If $\lim_{x \to c}f(x) = L$ show that $\lim_{x \to 0}f(x+c) = L$

Question

I've been at this question for some time now. I tried showing $$\lim_{x \to 0}f(x+c)$$ can be rewritten as $$\lim_{x \to c}f(x),$$ but I couldn't show that either.

Anybody know what I can do?

Answer 1

If $$\lim _{ x\rightarrow c }{ f\left( x \right) =L } \Rightarrow \forall \epsilon >0,\exists \delta \left( \epsilon \right) >0\quad \left| x-c \right| <\delta \left( \epsilon \right) ,\left| f\left( x \right) -L \right| <\epsilon $$ Now let $x-c=t$ so that $$x\rightarrow c\quad \Rightarrow t\rightarrow 0$$ by substitution we get $x=t+c$

$$\forall \epsilon >0,\exists \delta \left( \epsilon \right) >0\quad \left| t \right| <\delta \left( \epsilon \right) ,\left| f\left( t+c \right) -L \right| <\epsilon $$ which means $$\lim _{ t\rightarrow 0 }{ f\left( t+c \right) =L } $$

Answer 2

You could see at the limit of the composite function to solve the question or get an hint

Answer 3

Indeed this is a particular case of the change of variable rule: suppose that $f(x)\rightarrow A$ when $x\rightarrow x_0$ and $g(y)\rightarrow x_0$ when $y\rightarrow y_0$ then

$$\lim_{y\rightarrow y_0} f(g(y))=A $$

and a proof can goes as follow:

For each $\epsilon>0$ you can find $\delta'>0$ such that if $|x-x_0|<\delta'$ then $|f(x)-A|<\epsilon$.

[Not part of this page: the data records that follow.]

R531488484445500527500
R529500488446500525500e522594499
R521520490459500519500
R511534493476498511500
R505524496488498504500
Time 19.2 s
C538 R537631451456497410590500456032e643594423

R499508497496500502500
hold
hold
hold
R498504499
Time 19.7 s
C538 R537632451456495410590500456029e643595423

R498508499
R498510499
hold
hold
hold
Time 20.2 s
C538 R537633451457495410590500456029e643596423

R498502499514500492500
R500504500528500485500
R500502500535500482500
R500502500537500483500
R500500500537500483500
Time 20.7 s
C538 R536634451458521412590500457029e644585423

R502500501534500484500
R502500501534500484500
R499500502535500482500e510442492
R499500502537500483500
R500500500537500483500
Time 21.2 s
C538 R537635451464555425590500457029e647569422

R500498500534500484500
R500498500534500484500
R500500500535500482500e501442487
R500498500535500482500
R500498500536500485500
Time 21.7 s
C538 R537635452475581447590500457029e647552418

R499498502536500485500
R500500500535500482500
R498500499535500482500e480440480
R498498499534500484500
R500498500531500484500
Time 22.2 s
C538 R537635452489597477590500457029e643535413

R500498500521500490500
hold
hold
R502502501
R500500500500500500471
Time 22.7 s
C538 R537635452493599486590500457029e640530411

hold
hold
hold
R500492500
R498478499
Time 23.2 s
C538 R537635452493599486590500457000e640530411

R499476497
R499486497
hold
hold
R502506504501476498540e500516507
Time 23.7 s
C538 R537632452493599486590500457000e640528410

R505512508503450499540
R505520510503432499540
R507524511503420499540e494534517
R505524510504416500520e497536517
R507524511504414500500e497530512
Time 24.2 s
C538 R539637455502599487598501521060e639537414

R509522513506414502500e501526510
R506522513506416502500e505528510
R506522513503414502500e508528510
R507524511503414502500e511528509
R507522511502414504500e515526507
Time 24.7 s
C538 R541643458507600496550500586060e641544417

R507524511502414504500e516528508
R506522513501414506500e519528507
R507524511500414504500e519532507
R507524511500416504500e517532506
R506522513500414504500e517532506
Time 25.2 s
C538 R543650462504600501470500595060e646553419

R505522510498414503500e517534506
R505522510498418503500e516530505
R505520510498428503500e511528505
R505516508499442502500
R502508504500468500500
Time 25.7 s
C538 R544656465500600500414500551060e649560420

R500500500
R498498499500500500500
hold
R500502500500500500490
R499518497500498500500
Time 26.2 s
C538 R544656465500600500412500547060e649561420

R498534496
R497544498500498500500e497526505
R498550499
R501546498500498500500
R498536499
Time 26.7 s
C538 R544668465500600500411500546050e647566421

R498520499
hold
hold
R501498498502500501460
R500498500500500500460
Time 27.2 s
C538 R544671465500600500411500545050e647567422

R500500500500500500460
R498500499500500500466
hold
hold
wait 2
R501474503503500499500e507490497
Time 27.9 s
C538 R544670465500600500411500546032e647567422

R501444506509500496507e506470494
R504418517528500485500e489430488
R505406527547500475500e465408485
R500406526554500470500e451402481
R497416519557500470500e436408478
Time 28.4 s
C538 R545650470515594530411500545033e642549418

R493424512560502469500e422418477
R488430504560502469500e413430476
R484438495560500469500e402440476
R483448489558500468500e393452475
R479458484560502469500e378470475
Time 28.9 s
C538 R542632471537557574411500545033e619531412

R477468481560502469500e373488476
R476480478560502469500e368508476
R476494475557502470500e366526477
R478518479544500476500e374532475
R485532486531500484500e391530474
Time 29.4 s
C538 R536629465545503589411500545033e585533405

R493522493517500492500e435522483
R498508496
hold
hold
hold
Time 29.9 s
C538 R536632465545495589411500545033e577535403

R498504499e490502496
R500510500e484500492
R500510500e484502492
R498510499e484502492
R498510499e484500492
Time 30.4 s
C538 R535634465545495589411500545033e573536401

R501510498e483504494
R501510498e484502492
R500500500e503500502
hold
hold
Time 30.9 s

And for this $\delta'$ you can find a $\delta>0$ such that if $|y-y_0|<\delta$ then $|g(y)-x_0|<\delta'$ but then $|f(g(y))-A|<\epsilon$.

Then

$$\lim_{y\rightarrow y_0} f(g(y))=A $$

If you only want that for the linera case you can use exactly the same argument. But in that case you have an advantage since in the proof you can use exactly the same $\delta$.

Answer 4

I'll try to rephrase haqnatural's answer a bit:

Given:. $\lim_ {y \rightarrow c} f(y) = L.$

For $\epsilon \gt 0,$ exists a $\delta \gt 0$ such that

$|y-c| \lt \delta$ implies $|f(y) -L| \lt \epsilon.$

Set $x:= y-c,$ then $ |x| = |y-c| \lt \delta$, which implies

$|f(x+c) - L| = |f(y) -L| \lt \epsilon$.

In terms of $x$ only:

$|x| \lt \delta$ implies $ |f(x+c) -L| \lt \epsilon$, I.e.

$\lim_{x \rightarrow 0} f(x+c)=L.$